Runoff water had drained down it, debris had tumbled into it, and an assortment of cactus, creosote bush, rabbit brush and weeds had taken root amid the boulders. It had two advantages—it offered a hiding place and was too steep for the dog to climb. Its disadvantage overrode both of these. It was a trap. The only way out was past the dog. Leaphorn felt around him for a rock of proper throwing size. The one he managed to pull loose from between the two boulders on which he was perched was smaller than he wanted—about the size of a small, flattened orange. He shifted the flashlight to his left hand and the rock to his right, and examined his target.
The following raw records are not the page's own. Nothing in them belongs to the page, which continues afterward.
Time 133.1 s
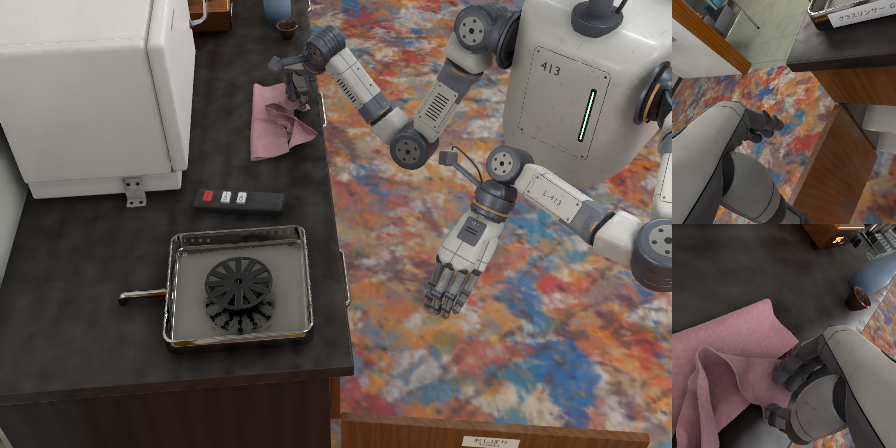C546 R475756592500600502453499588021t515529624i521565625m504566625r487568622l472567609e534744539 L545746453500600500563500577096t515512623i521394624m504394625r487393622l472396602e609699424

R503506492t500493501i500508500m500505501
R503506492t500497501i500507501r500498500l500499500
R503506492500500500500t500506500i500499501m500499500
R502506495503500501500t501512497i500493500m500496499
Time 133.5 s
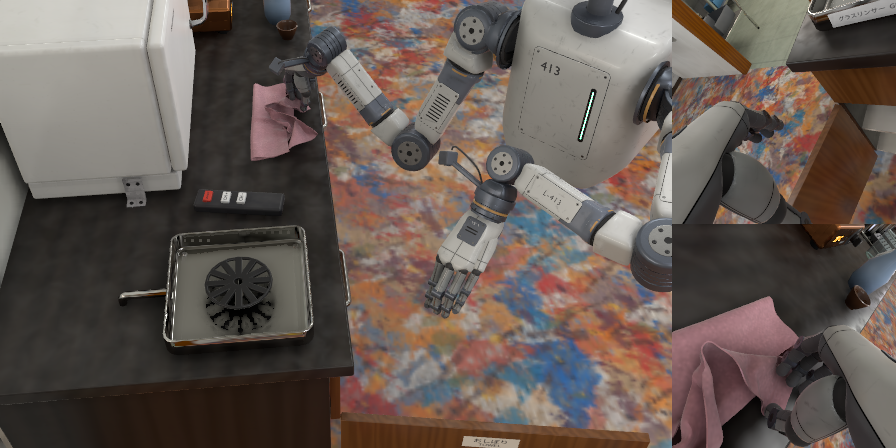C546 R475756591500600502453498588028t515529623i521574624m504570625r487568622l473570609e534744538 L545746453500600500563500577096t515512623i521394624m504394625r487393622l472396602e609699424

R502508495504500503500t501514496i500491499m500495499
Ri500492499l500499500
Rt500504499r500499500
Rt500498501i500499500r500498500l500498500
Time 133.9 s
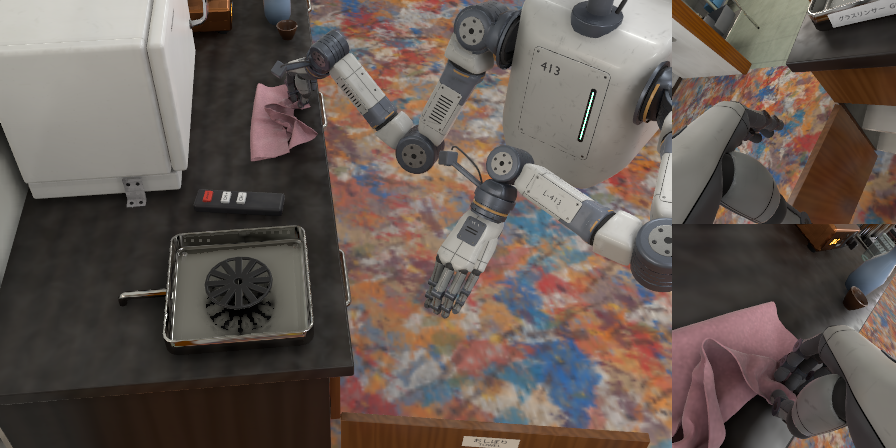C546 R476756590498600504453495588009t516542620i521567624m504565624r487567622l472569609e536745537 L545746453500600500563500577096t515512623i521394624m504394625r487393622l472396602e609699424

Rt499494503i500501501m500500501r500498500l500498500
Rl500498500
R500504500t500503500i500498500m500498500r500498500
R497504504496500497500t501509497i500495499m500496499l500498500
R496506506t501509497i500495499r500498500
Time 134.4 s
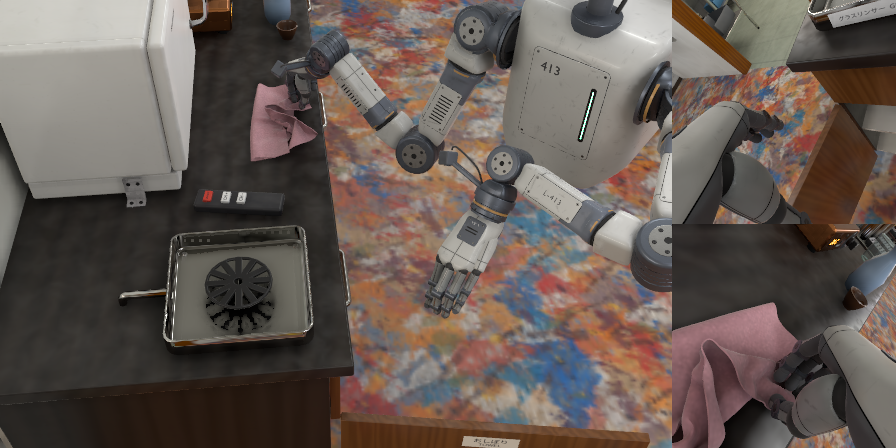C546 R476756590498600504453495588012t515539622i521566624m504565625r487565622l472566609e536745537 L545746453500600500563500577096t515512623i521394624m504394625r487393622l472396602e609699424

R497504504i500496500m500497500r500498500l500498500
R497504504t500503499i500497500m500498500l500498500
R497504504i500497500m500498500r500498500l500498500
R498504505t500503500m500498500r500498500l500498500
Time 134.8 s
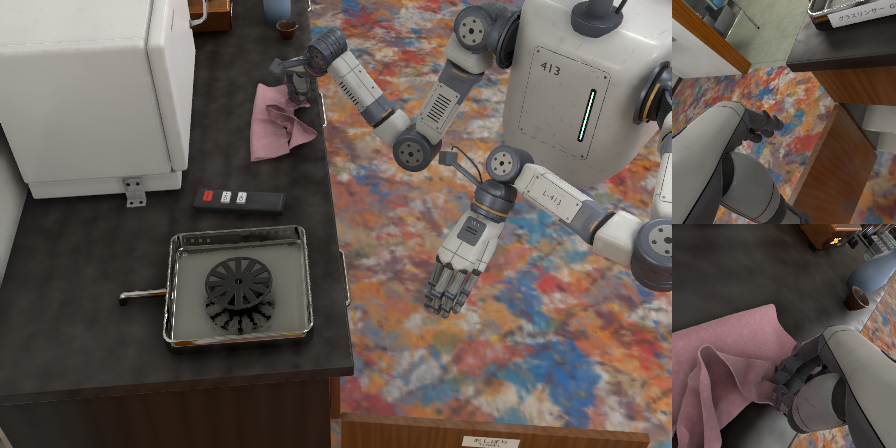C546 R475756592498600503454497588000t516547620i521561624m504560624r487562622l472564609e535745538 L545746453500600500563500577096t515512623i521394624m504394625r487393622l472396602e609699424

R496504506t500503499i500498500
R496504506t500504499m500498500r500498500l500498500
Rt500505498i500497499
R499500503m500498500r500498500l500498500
The dog was snarling again. Its teeth and its eyes gleamed in the reflected light. He must hit it in the forehead, and hit it hard. He hurled the rock. It seemed to strike the dog between its left eye and ear. The animal yelped and retreated down the slope. At first he thought the dog had disappeared. Then he saw it, eyes reflecting the light, just outside the mouth of the crack. Still within accurate rock range. He fished behind him for another rock, and then quickly flicked off the light. On the canyon floor behind the dog he saw a glimmer of brightness—a flashlight beam bobbing with the walking pace of the person who held it. “There’s the dog,” a voice said.
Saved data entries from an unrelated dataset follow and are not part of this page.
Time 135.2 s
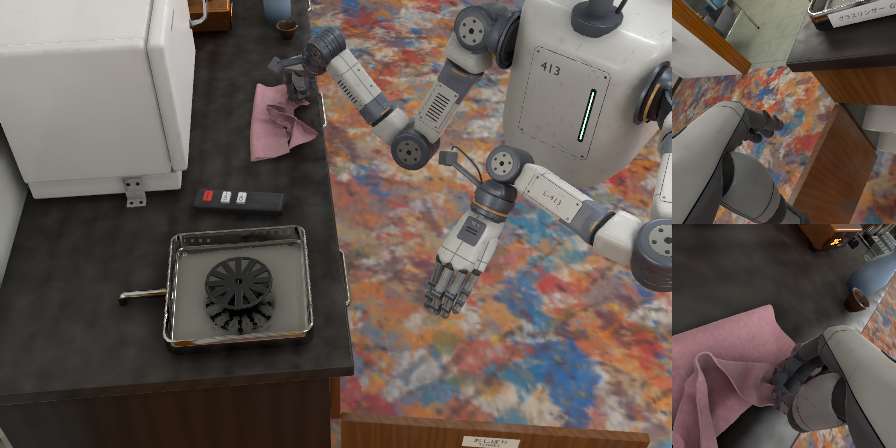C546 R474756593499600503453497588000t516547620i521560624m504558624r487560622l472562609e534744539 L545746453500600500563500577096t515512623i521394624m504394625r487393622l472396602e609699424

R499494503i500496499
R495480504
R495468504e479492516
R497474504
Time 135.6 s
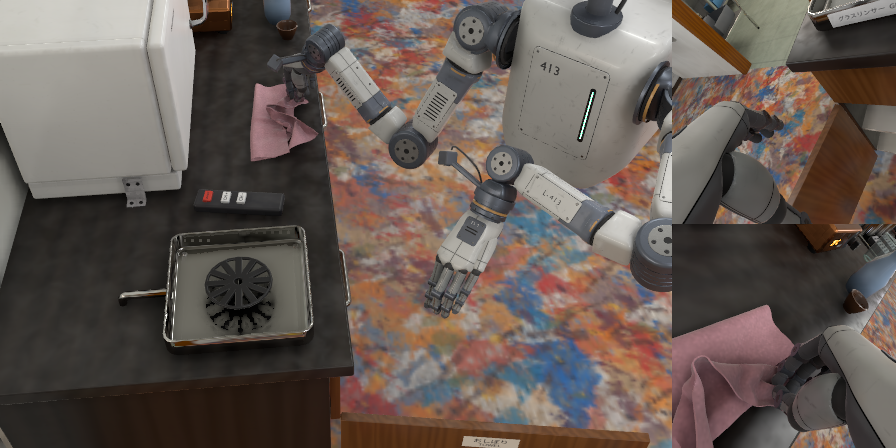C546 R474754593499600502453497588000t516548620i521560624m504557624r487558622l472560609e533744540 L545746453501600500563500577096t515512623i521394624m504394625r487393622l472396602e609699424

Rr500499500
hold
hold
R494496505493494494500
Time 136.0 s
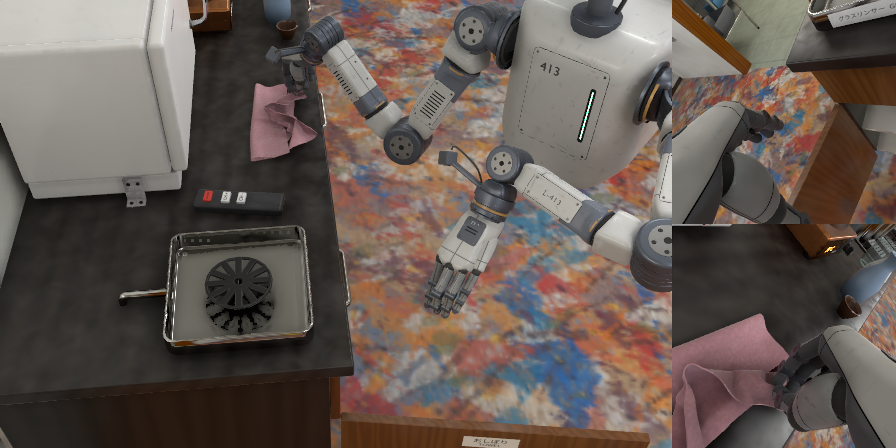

“Don’t put the light on it, Tull. The son-of-a-bitch has a gun.” The flashlight beam abruptly blinked out. Leaphorn eased himself silently upward. He heard the same voice talking quietly to the dog.

And then a second voice: “He must be up in that crack there,” the man called Tull said. “The dog’s treed him.” The first voice said, “I told you that dog would earn his keep.”

“Up to now he’s been a pain in the butt,” Tull said. “The son-of-a-bitch scares me.”

“No reason for that,” the first voice said. “Lynch trained him himself.

He was the pride of Safety Systems.” The man laughed. “Or he was before I started slipping him food.”

“Hell,” Tull said. “Look what I just stepped on. It’s his gun! The dog took the bastard’s gun away from him.” There was a brief silence. “It’s the right one all right.

It’s been fired,” Tull said. The flashlight went on again.

Leaphorn’s reaching hand was exploring an opening between the boulders. He pulled himself further into the slot, stood cautiously and looked downward. He could see a circle of yellow light on the sandy canyon bottom and the legs of two men. Then the light flashed upward, its beam moving over the rocks and brush below him. He ducked back. The beam flashed past, lighting the space in which he stood with its reflection. To the left of where he was crouching, and above him, an immense slab had split away from the face of the cliff. Behind it there would be better cover and the faint possibility of a route to climb upward. The first voice was shouting up toward him. “You might as well come on down,” the voice said.

“We’ll hold the dog.” Leaphorn stood silent. “Come on,” the voice said. “You can’t get out of there and if you don’t come down we’re going to get sore about it.”

“We just want to talk to you,” the Tull voice said. “Who the hell are you and what are you doing here?” The voices paused, waiting for an answer. The words echoed up and down the canyon, then died away. “It’s a police-issued pistol,” the first voice said. “Thirty-eight revolver. There’s just one shot fired. The one we heard.”

“A cop?”

“Yeah, I’d guess so. Maybe the one that came nosing around the old man’s hogan.”

“He’s not going to come down,” Tull said. “I don’t think he’s coming down.”

“No,” First Voice said.

“You want me to go up and get him?”

“Hell, no. He’d brain you with a rock. He’s above you and you couldn’t see it coming in the dark.”

“Yeah,” Tull said. “So we wait for morning?”